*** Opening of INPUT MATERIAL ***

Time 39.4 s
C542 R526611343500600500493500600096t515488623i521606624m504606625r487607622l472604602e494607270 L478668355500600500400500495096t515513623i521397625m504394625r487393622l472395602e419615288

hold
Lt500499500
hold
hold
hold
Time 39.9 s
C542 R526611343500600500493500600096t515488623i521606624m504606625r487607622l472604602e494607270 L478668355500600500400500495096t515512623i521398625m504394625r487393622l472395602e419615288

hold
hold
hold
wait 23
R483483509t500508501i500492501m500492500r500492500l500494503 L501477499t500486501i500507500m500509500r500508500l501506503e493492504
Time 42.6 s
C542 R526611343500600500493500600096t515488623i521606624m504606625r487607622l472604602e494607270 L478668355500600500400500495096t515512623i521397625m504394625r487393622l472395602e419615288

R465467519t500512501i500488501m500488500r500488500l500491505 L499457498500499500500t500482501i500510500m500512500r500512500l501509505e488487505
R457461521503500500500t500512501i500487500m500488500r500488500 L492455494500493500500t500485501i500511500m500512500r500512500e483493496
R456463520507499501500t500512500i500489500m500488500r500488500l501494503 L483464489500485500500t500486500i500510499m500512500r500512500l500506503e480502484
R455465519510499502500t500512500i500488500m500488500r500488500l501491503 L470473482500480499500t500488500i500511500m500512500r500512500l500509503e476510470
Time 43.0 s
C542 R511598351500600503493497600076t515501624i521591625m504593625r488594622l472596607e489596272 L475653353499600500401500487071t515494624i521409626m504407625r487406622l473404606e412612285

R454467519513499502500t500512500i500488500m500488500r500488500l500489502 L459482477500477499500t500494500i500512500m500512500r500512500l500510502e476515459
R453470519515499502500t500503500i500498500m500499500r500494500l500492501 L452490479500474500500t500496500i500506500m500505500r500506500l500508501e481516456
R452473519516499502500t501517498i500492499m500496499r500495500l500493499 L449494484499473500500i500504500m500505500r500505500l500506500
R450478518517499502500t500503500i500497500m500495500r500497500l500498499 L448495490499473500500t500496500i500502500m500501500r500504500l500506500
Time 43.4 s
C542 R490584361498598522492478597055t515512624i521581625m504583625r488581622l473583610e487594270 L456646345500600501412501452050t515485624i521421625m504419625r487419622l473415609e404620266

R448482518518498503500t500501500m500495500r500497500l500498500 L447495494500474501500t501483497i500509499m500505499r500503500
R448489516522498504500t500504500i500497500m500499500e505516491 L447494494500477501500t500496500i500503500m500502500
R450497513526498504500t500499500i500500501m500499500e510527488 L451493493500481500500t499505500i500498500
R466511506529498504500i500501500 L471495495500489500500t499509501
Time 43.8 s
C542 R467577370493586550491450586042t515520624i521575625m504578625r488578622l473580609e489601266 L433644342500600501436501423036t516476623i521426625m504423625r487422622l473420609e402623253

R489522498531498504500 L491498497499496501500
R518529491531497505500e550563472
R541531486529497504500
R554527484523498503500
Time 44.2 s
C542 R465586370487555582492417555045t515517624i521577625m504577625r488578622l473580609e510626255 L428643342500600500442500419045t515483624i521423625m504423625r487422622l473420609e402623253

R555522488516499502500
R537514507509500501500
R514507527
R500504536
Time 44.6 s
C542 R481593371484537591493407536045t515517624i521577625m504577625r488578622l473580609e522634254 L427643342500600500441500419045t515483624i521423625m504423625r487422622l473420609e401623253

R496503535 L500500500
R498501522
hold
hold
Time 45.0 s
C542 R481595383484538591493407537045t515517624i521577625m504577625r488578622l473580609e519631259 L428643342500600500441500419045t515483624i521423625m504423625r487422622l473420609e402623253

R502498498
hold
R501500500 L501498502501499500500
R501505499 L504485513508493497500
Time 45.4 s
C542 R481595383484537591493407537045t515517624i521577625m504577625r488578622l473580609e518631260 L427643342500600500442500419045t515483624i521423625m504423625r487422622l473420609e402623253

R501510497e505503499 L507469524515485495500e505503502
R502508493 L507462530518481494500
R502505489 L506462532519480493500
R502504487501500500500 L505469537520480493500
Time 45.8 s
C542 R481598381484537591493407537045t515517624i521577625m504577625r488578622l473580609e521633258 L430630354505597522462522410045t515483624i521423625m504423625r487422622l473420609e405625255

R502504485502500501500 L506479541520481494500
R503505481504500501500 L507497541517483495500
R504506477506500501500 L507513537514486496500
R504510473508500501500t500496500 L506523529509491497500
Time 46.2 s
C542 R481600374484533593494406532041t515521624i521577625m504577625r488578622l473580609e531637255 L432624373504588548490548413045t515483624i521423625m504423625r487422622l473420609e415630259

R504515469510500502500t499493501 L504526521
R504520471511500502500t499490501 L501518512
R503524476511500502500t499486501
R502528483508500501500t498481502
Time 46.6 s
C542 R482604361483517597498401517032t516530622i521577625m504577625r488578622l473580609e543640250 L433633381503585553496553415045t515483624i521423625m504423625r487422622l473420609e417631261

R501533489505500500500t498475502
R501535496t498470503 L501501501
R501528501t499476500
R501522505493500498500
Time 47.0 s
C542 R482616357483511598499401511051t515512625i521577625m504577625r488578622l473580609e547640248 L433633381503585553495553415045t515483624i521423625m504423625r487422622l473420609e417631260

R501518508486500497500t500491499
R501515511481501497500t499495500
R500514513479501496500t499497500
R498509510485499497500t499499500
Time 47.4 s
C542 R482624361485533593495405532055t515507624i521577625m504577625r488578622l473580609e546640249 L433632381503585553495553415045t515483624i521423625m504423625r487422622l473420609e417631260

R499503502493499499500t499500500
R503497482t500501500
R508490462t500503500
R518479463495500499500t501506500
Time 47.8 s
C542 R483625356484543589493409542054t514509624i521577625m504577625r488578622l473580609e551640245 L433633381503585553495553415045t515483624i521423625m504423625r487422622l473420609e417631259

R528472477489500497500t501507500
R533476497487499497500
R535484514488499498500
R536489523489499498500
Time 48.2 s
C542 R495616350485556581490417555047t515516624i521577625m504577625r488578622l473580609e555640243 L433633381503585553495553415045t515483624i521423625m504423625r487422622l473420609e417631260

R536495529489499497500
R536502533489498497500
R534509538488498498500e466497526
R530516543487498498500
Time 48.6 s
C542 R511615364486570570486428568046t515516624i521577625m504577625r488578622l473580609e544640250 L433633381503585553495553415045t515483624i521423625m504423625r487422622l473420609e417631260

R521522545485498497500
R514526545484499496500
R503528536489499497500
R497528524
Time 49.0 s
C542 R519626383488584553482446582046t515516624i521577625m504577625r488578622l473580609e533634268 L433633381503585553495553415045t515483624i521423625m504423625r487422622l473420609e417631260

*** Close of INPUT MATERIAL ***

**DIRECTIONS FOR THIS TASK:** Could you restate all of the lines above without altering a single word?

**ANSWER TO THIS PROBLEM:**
Time 39.4 s
C542 R526611343500600500493500600096t515488623i521606624m504606625r487607622l472604602e494607270 L478668355500600500400500495096t515513623i521397625m504394625r487393622l472395602e419615288

hold
Lt500499500
hold
hold
hold
Time 39.9 s
C542 R526611343500600500493500600096t515488623i521606624m504606625r487607622l472604602e494607270 L478668355500600500400500495096t515512623i521398625m504394625r487393622l472395602e419615288

hold
hold
hold
wait 23
R483483509t500508501i500492501m500492500r500492500l500494503 L501477499t500486501i500507500m500509500r500508500l501506503e493492504
Time 42.6 s
C542 R526611343500600500493500600096t515488623i521606624m504606625r487607622l472604602e494607270 L478668355500600500400500495096t515512623i521397625m504394625r487393622l472395602e419615288

R465467519t500512501i500488501m500488500r500488500l500491505 L499457498500499500500t500482501i500510500m500512500r500512500l501509505e488487505
R457461521503500500500t500512501i500487500m500488500r500488500 L492455494500493500500t500485501i500511500m500512500r500512500e483493496
R456463520507499501500t500512500i500489500m500488500r500488500l501494503 L483464489500485500500t500486500i500510499m500512500r500512500l500506503e480502484
R455465519510499502500t500512500i500488500m500488500r500488500l501491503 L470473482500480499500t500488500i500511500m500512500r500512500l500509503e476510470
Time 43.0 s
C542 R511598351500600503493497600076t515501624i521591625m504593625r488594622l472596607e489596272 L475653353499600500401500487071t515494624i521409626m504407625r487406622l473404606e412612285

R454467519513499502500t500512500i500488500m500488500r500488500l500489502 L459482477500477499500t500494500i500512500m500512500r500512500l500510502e476515459
R453470519515499502500t500503500i500498500m500499500r500494500l500492501 L452490479500474500500t500496500i500506500m500505500r500506500l500508501e481516456
R452473519516499502500t501517498i500492499m500496499r500495500l500493499 L449494484499473500500i500504500m500505500r500505500l500506500
R450478518517499502500t500503500i500497500m500495500r500497500l500498499 L448495490499473500500t500496500i500502500m500501500r500504500l500506500
Time 43.4 s
C542 R490584361498598522492478597055t515512624i521581625m504583625r488581622l473583610e487594270 L456646345500600501412501452050t515485624i521421625m504419625r487419622l473415609e404620266

R448482518518498503500t500501500m500495500r500497500l500498500 L447495494500474501500t501483497i500509499m500505499r500503500
R448489516522498504500t500504500i500497500m500499500e505516491 L447494494500477501500t500496500i500503500m500502500
R450497513526498504500t500499500i500500501m500499500e510527488 L451493493500481500500t499505500i500498500
R466511506529498504500i500501500 L471495495500489500500t499509501
Time 43.8 s
C542 R467577370493586550491450586042t515520624i521575625m504578625r488578622l473580609e489601266 L433644342500600501436501423036t516476623i521426625m504423625r487422622l473420609e402623253

R489522498531498504500 L491498497499496501500
R518529491531497505500e550563472
R541531486529497504500
R554527484523498503500
Time 44.2 s
C542 R465586370487555582492417555045t515517624i521577625m504577625r488578622l473580609e510626255 L428643342500600500442500419045t515483624i521423625m504423625r487422622l473420609e402623253

R555522488516499502500
R537514507509500501500
R514507527
R500504536
Time 44.6 s
C542 R481593371484537591493407536045t515517624i521577625m504577625r488578622l473580609e522634254 L427643342500600500441500419045t515483624i521423625m504423625r487422622l473420609e401623253

R496503535 L500500500
R498501522
hold
hold
Time 45.0 s
C542 R481595383484538591493407537045t515517624i521577625m504577625r488578622l473580609e519631259 L428643342500600500441500419045t515483624i521423625m504423625r487422622l473420609e402623253

R502498498
hold
R501500500 L501498502501499500500
R501505499 L504485513508493497500
Time 45.4 s
C542 R481595383484537591493407537045t515517624i521577625m504577625r488578622l473580609e518631260 L427643342500600500442500419045t515483624i521423625m504423625r487422622l473420609e402623253

R501510497e505503499 L507469524515485495500e505503502
R502508493 L507462530518481494500
R502505489 L506462532519480493500
R502504487501500500500 L505469537520480493500
Time 45.8 s
C542 R481598381484537591493407537045t515517624i521577625m504577625r488578622l473580609e521633258 L430630354505597522462522410045t515483624i521423625m504423625r487422622l473420609e405625255

R502504485502500501500 L506479541520481494500
R503505481504500501500 L507497541517483495500
R504506477506500501500 L507513537514486496500
R504510473508500501500t500496500 L506523529509491497500
Time 46.2 s
C542 R481600374484533593494406532041t515521624i521577625m504577625r488578622l473580609e531637255 L432624373504588548490548413045t515483624i521423625m504423625r487422622l473420609e415630259

R504515469510500502500t499493501 L504526521
R504520471511500502500t499490501 L501518512
R503524476511500502500t499486501
R502528483508500501500t498481502
Time 46.6 s
C542 R482604361483517597498401517032t516530622i521577625m504577625r488578622l473580609e543640250 L433633381503585553496553415045t515483624i521423625m504423625r487422622l473420609e417631261

R501533489505500500500t498475502
R501535496t498470503 L501501501
R501528501t499476500
R501522505493500498500
Time 47.0 s
C542 R482616357483511598499401511051t515512625i521577625m504577625r488578622l473580609e547640248 L433633381503585553495553415045t515483624i521423625m504423625r487422622l473420609e417631260

R501518508486500497500t500491499
R501515511481501497500t499495500
R500514513479501496500t499497500
R498509510485499497500t499499500
Time 47.4 s
C542 R482624361485533593495405532055t515507624i521577625m504577625r488578622l473580609e546640249 L433632381503585553495553415045t515483624i521423625m504423625r487422622l473420609e417631260

R499503502493499499500t499500500
R503497482t500501500
R508490462t500503500
R518479463495500499500t501506500
Time 47.8 s
C542 R483625356484543589493409542054t514509624i521577625m504577625r488578622l473580609e551640245 L433633381503585553495553415045t515483624i521423625m504423625r487422622l473420609e417631259

R528472477489500497500t501507500
R533476497487499497500
R535484514488499498500
R536489523489499498500
Time 48.2 s
C542 R495616350485556581490417555047t515516624i521577625m504577625r488578622l473580609e555640243 L433633381503585553495553415045t515483624i521423625m504423625r487422622l473420609e417631260

R536495529489499497500
R536502533489498497500
R534509538488498498500e466497526
R530516543487498498500
Time 48.6 s
C542 R511615364486570570486428568046t515516624i521577625m504577625r488578622l473580609e544640250 L433633381503585553495553415045t515483624i521423625m504423625r487422622l473420609e417631260

R521522545485498497500
R514526545484499496500
R503528536489499497500
R497528524
Time 49.0 s
C542 R519626383488584553482446582046t515516624i521577625m504577625r488578622l473580609e533634268 L433633381503585553495553415045t515483624i521423625m504423625r487422622l473420609e417631260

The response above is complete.